Mons. ANGELO COMASTRI, Arcivescovo-Delegato Pontificio di Loreto, nella sua Prefazione al Libro
“I MISTERI DEL SANTO ROSARIO MEDITATI ALLA LUCE DEGLI INSEGNAMENTI DI SAN PIO DA PIETRELCINA”
(Edizioni ADAM – Ancona – info@gesusorgentedamore.it)
ha scritto:
“Alcuni commenti di Padre Pio fanno venire i brividi. Invito a leggere attentamente il commento al Quinto Mistero della Luce, che dice così: «Sentite i giusti lamenti del nostro dolcissimo Gesù: “Con quanta ingratitudine viene ripagato il mio amore dagli uomini! Sarei stato meno offeso da costoro, se li avessi amati di meno! Rimango solo di notte, solo di giorno nelle Chiese! Non si curano più del Sacramento dell’altare; non si parla mai di questo Sacramento di Amore; ed anche quelli che ne parlano, ahimé!, con che indifferenza, con che freddezza ne parlano”». (…) Il Santo Padre Giovanni Paolo II ha confidato: “Il Rosario è la mia preghiera prediletta. Preghiera meravigliosa. Meravigliosa nella sua semplicità e nella sua profondità”. Fatene esperienza… e scoprirete che la gioia si trova soltanto frequentando Dio e non frequentando le discoteche o i luoghi squallidi del divertimento. Buona preghiera, buon rifornimento di gioia!”.

di San Francesco di Sales
(Dottore della Chiesa)
sono riportati due capitoli riguardo alla liceità dei balli di un tempo
che potrebbe essere utile per una valutazione morale sui balli nelle discoteche di oggi
(non paragonabili con i balli di cui parlava San Francesco di Sales)

I BALLI E I PASSATEMPI LECITI MA PERICOLOSI
(Capitolo XXXIII)
Di natura loro, le danze e i balli sono cose indifferenti, ma il modo abituale
di dar corso a questi passatempi, manifesta una forte inclinazione e tendenza al
male. Per tale motivo costituiscono sempre un certo pericolo.
Ci si dà alle danze di notte e, col favore delle tenebre e dell'oscurità, è facile farci scivolare qualche libertà equivoca e insinuatrice, per un soggetto che, di natura sua, tende fortemente al male; si veglia a lungo, il che guasta la mattinata del giorno seguente e quindi la possibilità di servire Dio in essa; in una parola è sempre follia cambiare il giorno con la notte, la luce con le tenebre, le buone azioni con le follie.
Tutti fanno a gara nell'essere vanitosi al ballo e si sa che la vanità dispone fortemente agli affetti equivoci e agli amori riprovevoli e pericolosi; nelle danze tutto ciò trova un terreno ideale. Filotea, sai cosa dicono i medici delle zucche e dei funghi? Che non valgono niente. Ti dico la stessa cosa delle danze: i balli migliori non sono buoni a nulla.
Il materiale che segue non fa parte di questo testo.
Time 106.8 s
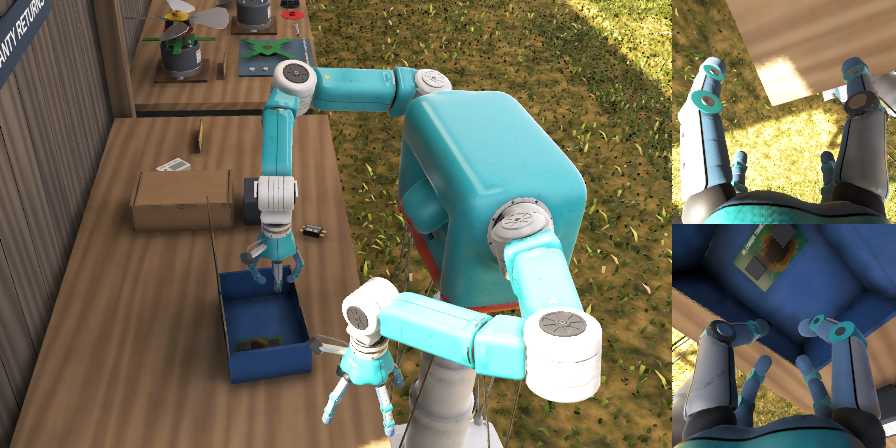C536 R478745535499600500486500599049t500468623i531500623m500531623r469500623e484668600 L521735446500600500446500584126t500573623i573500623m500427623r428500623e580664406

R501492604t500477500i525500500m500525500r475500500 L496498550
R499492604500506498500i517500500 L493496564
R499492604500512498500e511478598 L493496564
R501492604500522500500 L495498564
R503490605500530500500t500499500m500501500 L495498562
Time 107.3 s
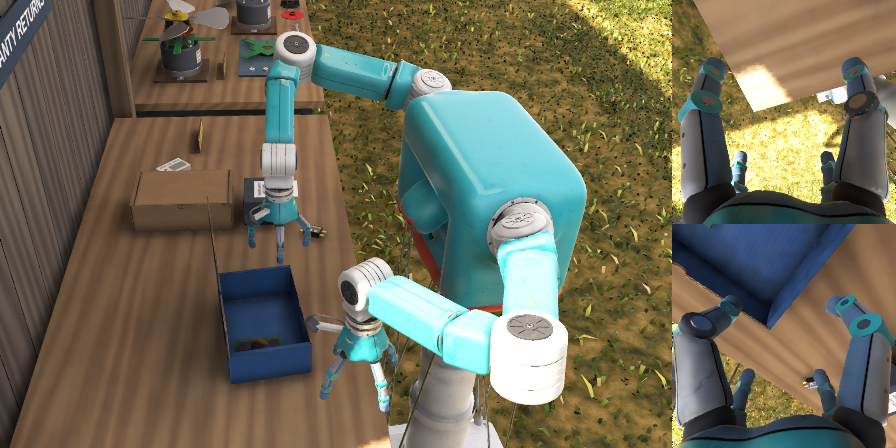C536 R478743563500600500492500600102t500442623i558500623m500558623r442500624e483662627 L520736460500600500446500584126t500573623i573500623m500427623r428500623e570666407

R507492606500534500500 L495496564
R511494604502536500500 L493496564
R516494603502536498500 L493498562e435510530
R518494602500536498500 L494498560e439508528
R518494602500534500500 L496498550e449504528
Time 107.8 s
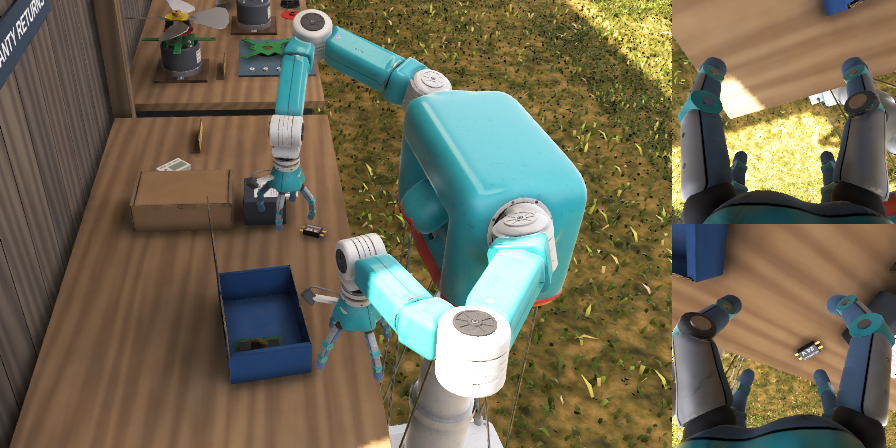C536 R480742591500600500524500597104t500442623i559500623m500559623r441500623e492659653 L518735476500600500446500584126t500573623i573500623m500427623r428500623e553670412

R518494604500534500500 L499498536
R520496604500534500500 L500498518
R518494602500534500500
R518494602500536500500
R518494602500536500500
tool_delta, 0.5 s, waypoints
Se ti capita di dover mangiare delle zucche, fa attenzione che almeno siano preparate bene: se ti trovi in una situazione per cui non ti è possibile trovare plausibili giustificazioni per dispensarti dal ballo, cura che la danza sia “ben preparata”. Con che cosa la devi condire? Modestia, dignità e retta intenzione. Riferendosi ai funghi, i medici dicono dì mangiarne pochi e di rado, perché, per quanto ben preparati, la quantità li rende velenosi. Filotea, danza poco e raramente; diversamente rischieresti di affezionartici.
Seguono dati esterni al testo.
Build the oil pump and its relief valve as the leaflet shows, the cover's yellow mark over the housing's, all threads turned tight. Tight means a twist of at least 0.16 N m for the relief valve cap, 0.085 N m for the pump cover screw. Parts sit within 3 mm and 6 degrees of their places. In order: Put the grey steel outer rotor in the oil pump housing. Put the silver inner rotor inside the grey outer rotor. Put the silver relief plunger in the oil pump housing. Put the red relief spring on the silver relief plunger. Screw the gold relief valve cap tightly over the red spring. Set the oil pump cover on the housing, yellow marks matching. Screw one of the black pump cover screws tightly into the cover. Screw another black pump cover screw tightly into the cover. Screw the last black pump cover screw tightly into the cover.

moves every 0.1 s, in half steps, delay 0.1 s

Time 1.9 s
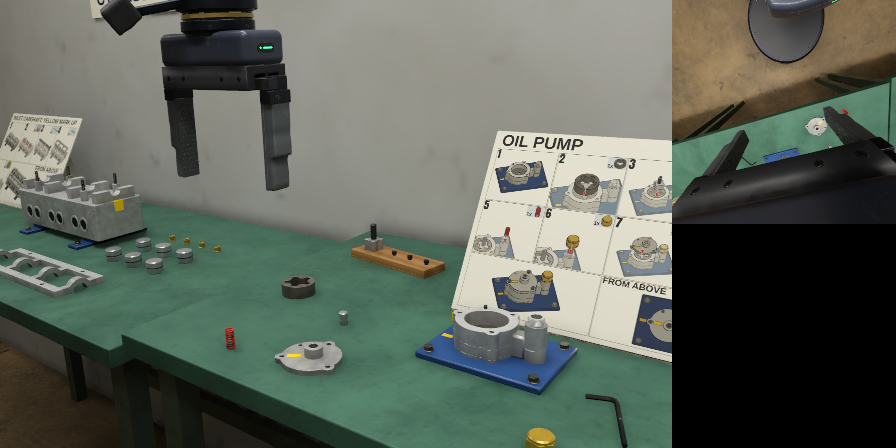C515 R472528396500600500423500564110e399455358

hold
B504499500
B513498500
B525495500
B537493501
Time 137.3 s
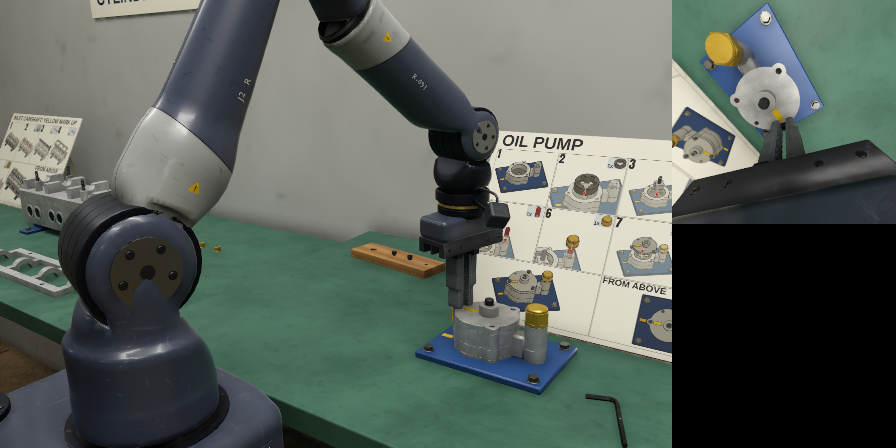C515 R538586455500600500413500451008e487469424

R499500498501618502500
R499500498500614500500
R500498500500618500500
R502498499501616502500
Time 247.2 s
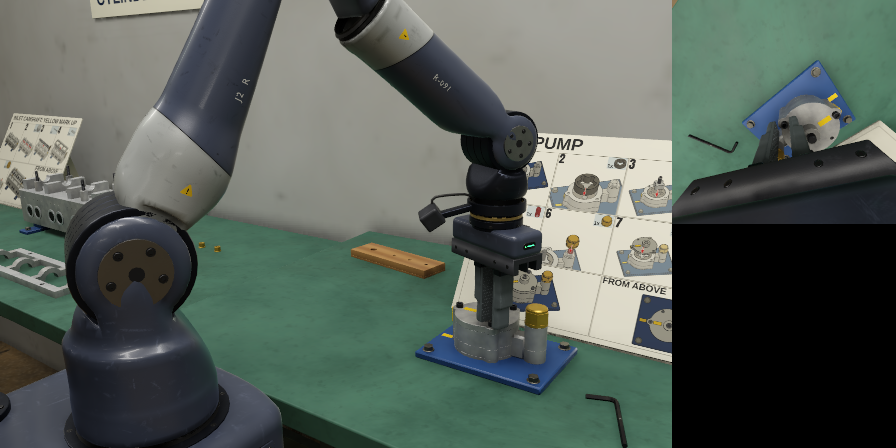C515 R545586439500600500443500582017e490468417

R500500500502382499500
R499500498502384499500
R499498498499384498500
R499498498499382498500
Secondo Plinio, i funghi, proprio perché sono spugnosi e porosi, assorbono facilmente tutto ciò che di infetto c'è intorno, e se si trovano vicino a un serpente ne assorbono il veleno. I balli, le danze e simili riunioni equivoche ordinariamente assorbono tutti i vizi e i peccati che dominano in un ambiente: le dispute, le invidie, le beffe, gli amori folli. Allo stesso modo che il ballo apre i pori del corpo di coloro che vi si impegnano, contemporaneamente apre anche i pori del cuore; per cui, se qualche serpente, approfittando dell'occasione, viene a sussurrare qualche parola lasciva all'orecchio, qualche corteggiamento, qualche moina, o addirittura qualche basilisco viene a gettare sguardi impudichi, occhiate d'amore, i cuori sono molto arrendevoli e si lasciano facilmente conquistare ed avvelenare.
Questi divertimenti, Filotea, abitualmente sono fuori posto e risultano pericolosi: dissipano lo spirito di devozione, indeboliscono le forze, intiepidiscono la carità, e risvegliano nell'anima mille generi di affetti perversi; questa è la ragione per cui occorre servirsene con grande prudenza.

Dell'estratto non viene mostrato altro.